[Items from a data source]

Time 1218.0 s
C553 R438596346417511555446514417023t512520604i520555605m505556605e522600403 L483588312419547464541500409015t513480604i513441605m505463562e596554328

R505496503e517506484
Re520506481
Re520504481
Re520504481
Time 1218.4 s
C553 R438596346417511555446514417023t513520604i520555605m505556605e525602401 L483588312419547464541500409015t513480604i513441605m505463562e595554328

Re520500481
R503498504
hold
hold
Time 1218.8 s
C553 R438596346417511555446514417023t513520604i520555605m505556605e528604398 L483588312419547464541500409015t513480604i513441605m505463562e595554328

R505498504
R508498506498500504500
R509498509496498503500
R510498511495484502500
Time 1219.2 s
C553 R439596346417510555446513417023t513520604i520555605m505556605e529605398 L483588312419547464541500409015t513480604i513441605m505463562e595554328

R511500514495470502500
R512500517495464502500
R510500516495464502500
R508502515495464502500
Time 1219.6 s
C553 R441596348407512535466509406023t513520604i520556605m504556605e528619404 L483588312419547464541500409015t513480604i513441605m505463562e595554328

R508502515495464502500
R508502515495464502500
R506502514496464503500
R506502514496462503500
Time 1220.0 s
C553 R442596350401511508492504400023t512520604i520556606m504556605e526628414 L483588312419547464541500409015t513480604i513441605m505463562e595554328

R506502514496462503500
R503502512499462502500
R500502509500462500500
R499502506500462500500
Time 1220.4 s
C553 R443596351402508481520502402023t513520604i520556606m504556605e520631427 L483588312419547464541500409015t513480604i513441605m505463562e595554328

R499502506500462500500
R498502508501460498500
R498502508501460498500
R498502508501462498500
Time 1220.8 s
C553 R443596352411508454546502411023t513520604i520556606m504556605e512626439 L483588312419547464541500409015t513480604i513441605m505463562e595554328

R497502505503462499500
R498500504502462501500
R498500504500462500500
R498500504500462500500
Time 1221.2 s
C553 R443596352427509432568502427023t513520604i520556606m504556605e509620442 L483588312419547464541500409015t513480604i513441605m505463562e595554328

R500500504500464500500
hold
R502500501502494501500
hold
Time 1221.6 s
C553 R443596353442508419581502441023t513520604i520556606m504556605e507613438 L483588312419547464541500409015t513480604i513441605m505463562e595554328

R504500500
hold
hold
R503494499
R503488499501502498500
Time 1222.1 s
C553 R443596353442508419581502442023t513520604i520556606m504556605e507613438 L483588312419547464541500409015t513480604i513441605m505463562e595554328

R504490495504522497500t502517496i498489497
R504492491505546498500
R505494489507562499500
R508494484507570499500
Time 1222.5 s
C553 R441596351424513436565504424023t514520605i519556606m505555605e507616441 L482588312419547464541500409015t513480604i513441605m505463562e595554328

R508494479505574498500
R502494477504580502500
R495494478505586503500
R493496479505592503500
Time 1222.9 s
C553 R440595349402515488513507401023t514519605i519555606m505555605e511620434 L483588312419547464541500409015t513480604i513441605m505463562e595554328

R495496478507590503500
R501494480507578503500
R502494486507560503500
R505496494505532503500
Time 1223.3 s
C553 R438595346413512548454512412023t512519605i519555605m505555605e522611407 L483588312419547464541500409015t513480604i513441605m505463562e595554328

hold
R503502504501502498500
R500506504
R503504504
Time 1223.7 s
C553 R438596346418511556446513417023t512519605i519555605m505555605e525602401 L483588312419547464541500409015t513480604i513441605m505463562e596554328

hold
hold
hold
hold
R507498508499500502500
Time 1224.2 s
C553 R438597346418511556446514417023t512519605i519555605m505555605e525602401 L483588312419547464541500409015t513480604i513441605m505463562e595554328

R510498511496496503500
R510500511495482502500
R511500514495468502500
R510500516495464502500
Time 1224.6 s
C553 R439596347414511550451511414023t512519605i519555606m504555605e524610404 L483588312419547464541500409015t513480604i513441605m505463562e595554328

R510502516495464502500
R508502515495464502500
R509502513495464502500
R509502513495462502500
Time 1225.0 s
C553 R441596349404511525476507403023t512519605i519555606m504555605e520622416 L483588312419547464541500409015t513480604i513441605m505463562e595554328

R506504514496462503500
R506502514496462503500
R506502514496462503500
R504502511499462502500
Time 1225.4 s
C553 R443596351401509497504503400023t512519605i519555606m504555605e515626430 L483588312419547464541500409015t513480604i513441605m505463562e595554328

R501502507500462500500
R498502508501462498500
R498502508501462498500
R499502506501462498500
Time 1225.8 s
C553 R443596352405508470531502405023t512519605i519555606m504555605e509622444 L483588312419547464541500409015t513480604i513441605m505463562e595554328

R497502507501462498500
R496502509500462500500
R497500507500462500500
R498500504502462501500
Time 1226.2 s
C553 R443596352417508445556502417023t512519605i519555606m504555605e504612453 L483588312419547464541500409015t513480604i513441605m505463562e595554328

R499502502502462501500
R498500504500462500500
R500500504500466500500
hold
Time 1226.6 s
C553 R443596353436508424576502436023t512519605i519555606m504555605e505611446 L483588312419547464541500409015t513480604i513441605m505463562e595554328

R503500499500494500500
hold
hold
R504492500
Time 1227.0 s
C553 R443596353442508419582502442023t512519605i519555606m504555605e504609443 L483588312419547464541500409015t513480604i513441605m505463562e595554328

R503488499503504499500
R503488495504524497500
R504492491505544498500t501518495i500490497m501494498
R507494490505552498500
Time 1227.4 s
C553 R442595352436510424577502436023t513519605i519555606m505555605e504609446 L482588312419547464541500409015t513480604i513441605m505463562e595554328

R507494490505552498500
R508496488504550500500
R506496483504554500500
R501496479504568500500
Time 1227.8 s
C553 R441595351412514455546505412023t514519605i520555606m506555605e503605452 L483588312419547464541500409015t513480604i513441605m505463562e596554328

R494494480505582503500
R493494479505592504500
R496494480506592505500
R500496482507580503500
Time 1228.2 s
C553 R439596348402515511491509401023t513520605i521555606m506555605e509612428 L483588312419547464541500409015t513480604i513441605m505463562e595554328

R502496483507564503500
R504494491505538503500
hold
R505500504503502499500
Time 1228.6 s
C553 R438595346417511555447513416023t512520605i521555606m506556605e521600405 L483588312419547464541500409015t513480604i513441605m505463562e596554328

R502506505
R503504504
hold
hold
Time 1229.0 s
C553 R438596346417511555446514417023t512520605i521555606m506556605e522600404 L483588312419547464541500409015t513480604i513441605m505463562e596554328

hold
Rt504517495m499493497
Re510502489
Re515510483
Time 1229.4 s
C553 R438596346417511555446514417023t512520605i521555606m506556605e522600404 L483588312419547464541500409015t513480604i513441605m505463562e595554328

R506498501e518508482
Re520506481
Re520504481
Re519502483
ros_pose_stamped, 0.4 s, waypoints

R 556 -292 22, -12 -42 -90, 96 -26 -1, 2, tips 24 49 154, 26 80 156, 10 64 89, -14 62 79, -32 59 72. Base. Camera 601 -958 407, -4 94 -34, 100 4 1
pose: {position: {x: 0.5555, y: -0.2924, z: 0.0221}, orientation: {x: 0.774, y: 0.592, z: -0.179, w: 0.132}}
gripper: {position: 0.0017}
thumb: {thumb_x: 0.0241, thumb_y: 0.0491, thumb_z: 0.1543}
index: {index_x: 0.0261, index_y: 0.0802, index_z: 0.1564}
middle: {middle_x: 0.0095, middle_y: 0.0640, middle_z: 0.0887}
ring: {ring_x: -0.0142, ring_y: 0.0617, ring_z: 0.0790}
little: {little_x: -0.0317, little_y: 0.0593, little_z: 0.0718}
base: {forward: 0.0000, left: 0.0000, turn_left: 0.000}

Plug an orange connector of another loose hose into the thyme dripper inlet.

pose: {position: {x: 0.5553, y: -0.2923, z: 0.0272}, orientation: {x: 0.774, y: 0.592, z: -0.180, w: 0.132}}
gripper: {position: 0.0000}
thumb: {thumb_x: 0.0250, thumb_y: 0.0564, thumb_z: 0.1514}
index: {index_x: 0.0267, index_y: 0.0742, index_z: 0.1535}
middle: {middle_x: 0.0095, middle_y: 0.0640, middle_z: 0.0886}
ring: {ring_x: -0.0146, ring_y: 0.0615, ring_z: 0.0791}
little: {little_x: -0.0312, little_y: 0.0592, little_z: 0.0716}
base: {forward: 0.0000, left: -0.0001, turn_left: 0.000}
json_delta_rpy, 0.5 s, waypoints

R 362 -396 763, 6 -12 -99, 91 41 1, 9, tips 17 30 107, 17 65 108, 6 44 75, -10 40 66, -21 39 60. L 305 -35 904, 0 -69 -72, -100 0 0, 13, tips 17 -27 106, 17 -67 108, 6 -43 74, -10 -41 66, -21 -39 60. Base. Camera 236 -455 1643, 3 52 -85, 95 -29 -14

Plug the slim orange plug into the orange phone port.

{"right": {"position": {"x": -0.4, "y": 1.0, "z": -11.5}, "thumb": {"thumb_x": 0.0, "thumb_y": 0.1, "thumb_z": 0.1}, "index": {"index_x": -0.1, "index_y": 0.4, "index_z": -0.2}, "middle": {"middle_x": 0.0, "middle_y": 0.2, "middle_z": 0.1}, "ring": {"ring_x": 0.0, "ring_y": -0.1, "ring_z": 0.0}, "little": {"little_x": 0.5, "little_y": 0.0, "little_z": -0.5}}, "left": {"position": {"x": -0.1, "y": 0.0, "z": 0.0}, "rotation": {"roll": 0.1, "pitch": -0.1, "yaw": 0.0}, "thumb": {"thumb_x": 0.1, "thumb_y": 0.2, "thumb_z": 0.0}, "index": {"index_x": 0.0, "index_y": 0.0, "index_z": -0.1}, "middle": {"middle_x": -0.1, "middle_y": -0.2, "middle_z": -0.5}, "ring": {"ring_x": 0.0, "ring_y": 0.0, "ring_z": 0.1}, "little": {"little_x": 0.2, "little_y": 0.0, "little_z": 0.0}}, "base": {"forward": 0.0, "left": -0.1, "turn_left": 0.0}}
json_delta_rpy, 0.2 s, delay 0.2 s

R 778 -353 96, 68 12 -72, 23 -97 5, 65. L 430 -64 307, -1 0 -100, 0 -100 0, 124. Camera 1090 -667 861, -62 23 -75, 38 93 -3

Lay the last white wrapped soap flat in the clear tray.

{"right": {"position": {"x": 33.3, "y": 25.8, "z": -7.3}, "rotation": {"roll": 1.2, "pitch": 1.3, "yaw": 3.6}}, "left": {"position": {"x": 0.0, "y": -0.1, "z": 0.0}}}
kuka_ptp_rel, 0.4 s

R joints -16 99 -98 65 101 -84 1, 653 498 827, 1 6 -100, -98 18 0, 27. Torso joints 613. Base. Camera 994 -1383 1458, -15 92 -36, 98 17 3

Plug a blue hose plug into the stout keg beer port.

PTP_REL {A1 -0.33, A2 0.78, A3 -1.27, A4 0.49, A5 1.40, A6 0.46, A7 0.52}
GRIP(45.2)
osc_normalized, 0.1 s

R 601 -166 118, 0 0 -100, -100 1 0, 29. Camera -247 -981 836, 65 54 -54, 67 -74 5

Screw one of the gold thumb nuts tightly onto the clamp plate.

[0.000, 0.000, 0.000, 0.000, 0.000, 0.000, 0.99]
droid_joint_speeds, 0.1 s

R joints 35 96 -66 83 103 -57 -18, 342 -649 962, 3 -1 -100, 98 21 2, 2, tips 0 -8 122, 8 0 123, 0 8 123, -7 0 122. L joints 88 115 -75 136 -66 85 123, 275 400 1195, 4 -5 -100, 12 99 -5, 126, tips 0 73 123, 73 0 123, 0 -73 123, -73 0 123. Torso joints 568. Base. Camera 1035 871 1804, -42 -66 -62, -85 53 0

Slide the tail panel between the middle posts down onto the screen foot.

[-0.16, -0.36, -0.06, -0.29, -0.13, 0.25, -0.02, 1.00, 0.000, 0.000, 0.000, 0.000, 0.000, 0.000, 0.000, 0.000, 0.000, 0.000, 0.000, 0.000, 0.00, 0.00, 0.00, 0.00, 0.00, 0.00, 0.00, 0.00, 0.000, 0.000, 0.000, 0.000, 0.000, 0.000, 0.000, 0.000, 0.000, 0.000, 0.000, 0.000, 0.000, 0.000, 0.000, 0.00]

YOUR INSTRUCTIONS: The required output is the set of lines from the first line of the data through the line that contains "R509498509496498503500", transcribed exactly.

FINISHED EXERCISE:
Time 1218.0 s
C553 R438596346417511555446514417023t512520604i520555605m505556605e522600403 L483588312419547464541500409015t513480604i513441605m505463562e596554328

R505496503e517506484
Re520506481
Re520504481
Re520504481
Time 1218.4 s
C553 R438596346417511555446514417023t513520604i520555605m505556605e525602401 L483588312419547464541500409015t513480604i513441605m505463562e595554328

Re520500481
R503498504
hold
hold
Time 1218.8 s
C553 R438596346417511555446514417023t513520604i520555605m505556605e528604398 L483588312419547464541500409015t513480604i513441605m505463562e595554328

R505498504
R508498506498500504500
R509498509496498503500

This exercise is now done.